I have been using Similarity function of pg_trgm module in PostgreSQL and now i am searching for a words similarity function similar to Similarity in Python. I have found many methods in python e.g. difflib, nltk, but none of these methods produces results similar to that of Similarity function of PostgreSQL.
I have been using this code for words matching but the results are very different from those of PostgreSQL similarity function.

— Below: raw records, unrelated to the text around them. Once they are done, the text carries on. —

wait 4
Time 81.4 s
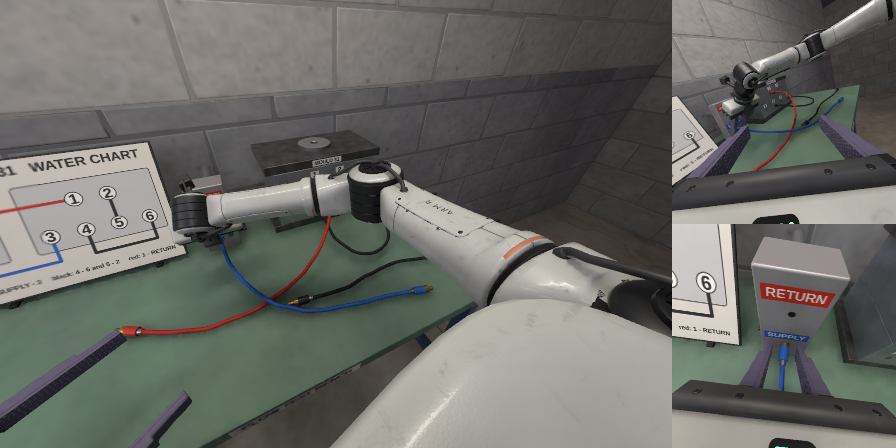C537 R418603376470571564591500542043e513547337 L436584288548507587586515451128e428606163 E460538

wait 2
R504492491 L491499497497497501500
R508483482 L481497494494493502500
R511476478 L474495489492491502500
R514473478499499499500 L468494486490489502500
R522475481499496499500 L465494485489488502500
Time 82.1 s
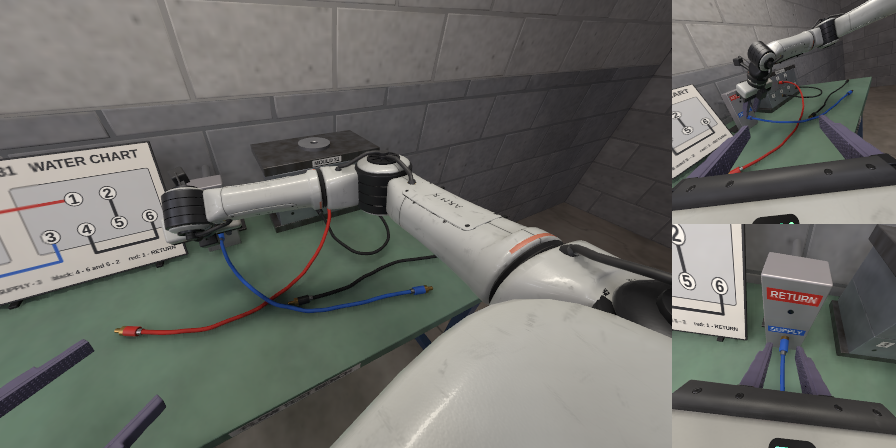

Are these results better than those of Similarity function of PostgreSQL? Is there any method or library that i can use to produce the results similar to PostgreSQL Similarity function?
from difflib import SequenceMatcher
import nltk
from fuzzywuzzy import fuzz
def similar(a,b):
return SequenceMatcher(None,a,b).ratio()
def longest_common_substring(s1, s2):
m = [[0] * (1 + len(s2)) for i in xrange(1 + len(s1))]
longest, x_longest = 0, 0
for x in xrange(1, 1 + len(s1)):
for y in xrange(1, 1 + len(s2)):
if s1[x - 1] == s2[y - 1]:
m[x][y] = m[x - 1][y - 1] + 1
if m[x][y] > longest:
longest = m[x][y]
x_longest = x
else:
m[x][y] = 0
return s1[x_longest - longest: x_longest]
def similarity(s1, s2):
return 2. * len(longest_common_substring(s1, s2)) / (len(s1) + len(s2)) * 100
print similarity("New Highway Classic Academy Lahore","Old Highway Classic Academy")
print nltk.edit_distance("This is Your Shop","This")
print fuzz.ratio("ISE-Tower","UfTowerong,")